Wednesday, September 2, 2009

Hey, Dad!

There were many rats down there. You could hear them bustling about and squeaking, sometimes fighting and shrieking. Rats down there along with the mice, piles of wood, piles of papers and red pencils, large heavy books, the microscopes, little rectangular pieces of glass with mysteries splattered on them. Bottles of guts and worms and giant bugs and fetuses and many other pickled dead things that looked impossibly large, magnified by the formaldehyde they were preserved in. Sawdust, the giant lathe, tools, big saws, paper and more paper, and my father doing something with all of these, including a partially constructed dollhouse that had little tiny doors and windows with little tiny hinges that you could open and close.

The rats were multi-colored, pretty, not too big, and had long pink hairless tails and the white ones had red eyeballs. I want to feed the rats. Not the mice, because they were always sick and some had metal things stuck in them. When I asked my father why the mice were always sick he said because he makes them that way.

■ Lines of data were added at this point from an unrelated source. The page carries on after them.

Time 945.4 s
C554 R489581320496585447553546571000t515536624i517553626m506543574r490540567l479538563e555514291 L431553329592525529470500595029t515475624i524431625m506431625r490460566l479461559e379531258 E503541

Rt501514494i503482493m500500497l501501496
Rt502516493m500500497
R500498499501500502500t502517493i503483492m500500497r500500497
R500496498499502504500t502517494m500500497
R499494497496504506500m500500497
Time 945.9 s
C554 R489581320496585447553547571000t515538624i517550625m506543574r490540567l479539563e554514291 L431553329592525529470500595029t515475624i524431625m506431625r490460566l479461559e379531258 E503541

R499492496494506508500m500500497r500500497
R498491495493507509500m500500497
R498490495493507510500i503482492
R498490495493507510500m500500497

“Can I feed the rats?” I asked.

“Yes, you may feed the rats,” he said.

I’d watched him feed the rats, twenty cages of them. Big cages, maybe five to fifteen in each, some with mommies and their cute little rat babies. You have to lift the wire tops to get to their special little rat food dishes. The water tubes you can do from the outside. I already did those. I wanted to get inside, stick my hands down into the rats and feed them for real.

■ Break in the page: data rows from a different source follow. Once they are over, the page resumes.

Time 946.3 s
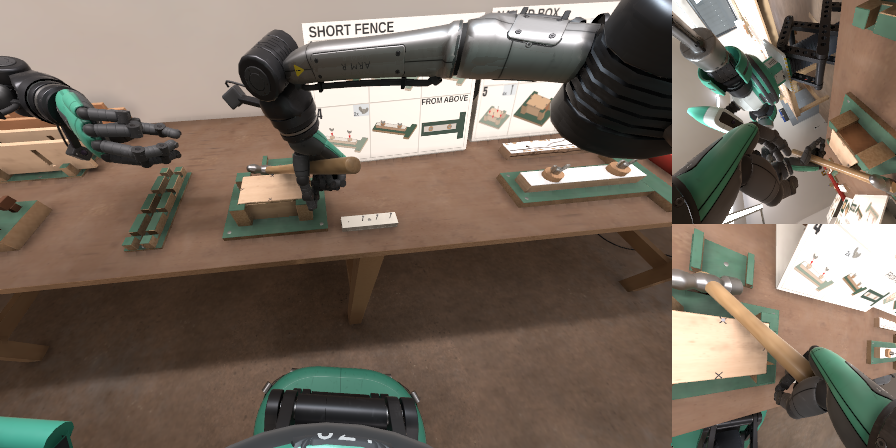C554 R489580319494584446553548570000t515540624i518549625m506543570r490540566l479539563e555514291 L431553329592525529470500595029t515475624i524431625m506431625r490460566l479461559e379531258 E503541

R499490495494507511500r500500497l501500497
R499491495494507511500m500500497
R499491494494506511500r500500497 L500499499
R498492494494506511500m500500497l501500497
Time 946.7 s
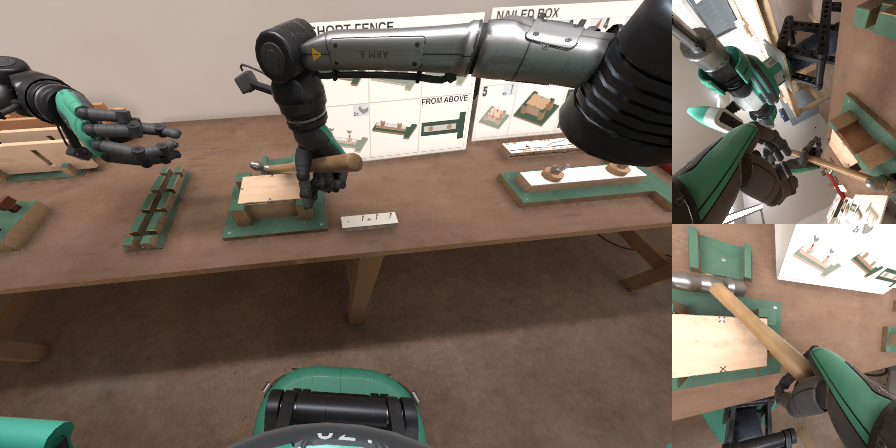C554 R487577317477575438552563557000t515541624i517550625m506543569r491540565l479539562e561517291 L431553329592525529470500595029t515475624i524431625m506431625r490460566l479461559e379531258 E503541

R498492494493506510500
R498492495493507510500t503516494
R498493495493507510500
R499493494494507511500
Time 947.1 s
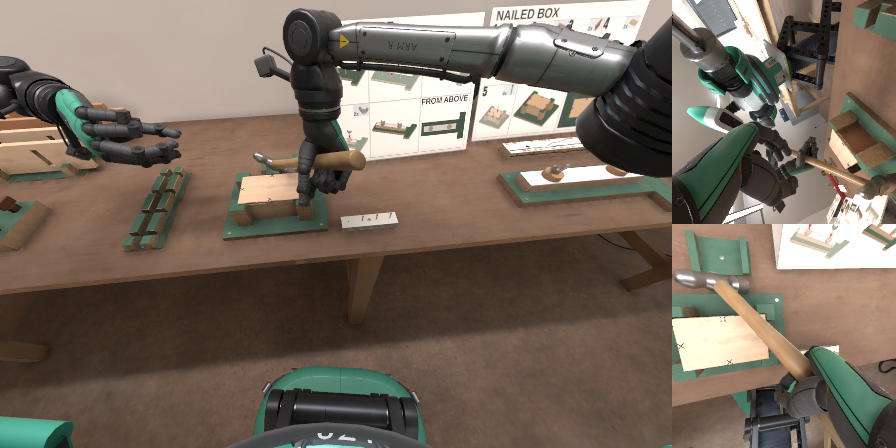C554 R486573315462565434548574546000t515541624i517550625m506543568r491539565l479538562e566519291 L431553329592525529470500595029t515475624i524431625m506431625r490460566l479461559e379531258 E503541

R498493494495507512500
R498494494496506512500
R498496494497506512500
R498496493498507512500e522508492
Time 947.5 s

My brother watches from the door, leaning up against the door jam with that slightly amused contemptuous look he always reserves for me. Creep! I ignore him. To the fifty-gallon drum, lift the lid, fill the basket with the nice smelling, precisely formed little compacted pellets; the only food these fat rats have ever known and will ever know until they serve their allotted purpose, designed by my father their God. Where’s the little scoop? Oh there. Basket of neat little pellets and the scoop. He’s still standing there watching and smirking, I hate him!

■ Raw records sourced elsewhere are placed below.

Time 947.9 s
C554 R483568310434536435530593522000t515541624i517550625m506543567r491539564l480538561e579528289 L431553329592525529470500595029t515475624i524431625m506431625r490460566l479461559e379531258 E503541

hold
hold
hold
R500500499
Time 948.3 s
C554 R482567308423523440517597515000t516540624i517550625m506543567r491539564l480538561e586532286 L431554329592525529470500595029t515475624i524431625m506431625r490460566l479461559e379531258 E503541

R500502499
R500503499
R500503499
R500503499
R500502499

To the first cage, untwist the wires, lift the lid slightly, push it back, reach in for the dish . . . Oh! Sharp little rat toenails dig into my hand and run up my arm, how many, seven or eight? Scrambling out, using my arm as a highway to freedom, while my senses and body revolt. I started shrieking, just like them. I hear diabolical laughter from the doorway. Stupid idiot! I flail, throwing rats into the air, flinging them off my body and then running though the sawdust, stumbling over piles of wood, trying to catch them as they scurry away, grabbing these no longer pretty, suddenly slimy little monsters, throwing them back into the cage, trying to keep them in as they keep running out. Impossible, I am really in trouble, I thought, as that worthless horrible mean brother doubles over in laughter, still at the doorway. Okay, they’re all back in . . . SLAM THE LID DOWN NOW, I think and I did. And the shrieking went on and on…Oh that’s not me, that’s one of them, Oh NO! No, no! I lift the lid. A rat nose melded to the lid, parted from a rat face, a face covered with rat blood. The rat with no nose drops to the floor of the cage and is instantly concealed by a pile of squirming brothers and sisters. I can’t SEE!! NO!! They are EATING it! Tearing at its belly, disemboweling the evidence of my incompetence . . .

I watch with fascinated horror, knowing what I am seeing, but still not believing it. My brother walks over, lifts the lid, reaches in and pulls out the rat, the one with no nose and not much else by now. As he lifts it and pushes back the lid, an impossibly long pink wormy thing dangles from its belly. He pulls and pulls at it, pulls it out and throws the body into the trash can. He holds the loooonnggg wormy thing up in my face, turns around and runs up the stairs, with it bouncing and trailing behind him, and me not far behind, screaming in anger at him and in terror of my father.

“HEY DAD!” he yells, “She fed the rats!” and he hands him the slimy wormy thing.

“Oh,” says daddy, “So she did,” as he removes the thing from dung-head’s hand and lays it gently on the dining table where he was grading papers. He spreads it out carefully.

I’m nauseous with guilt, waiting to be “struck down.”

He makes me sit down and look.

And thus followed my first lesson on the anatomy of the lower intestine.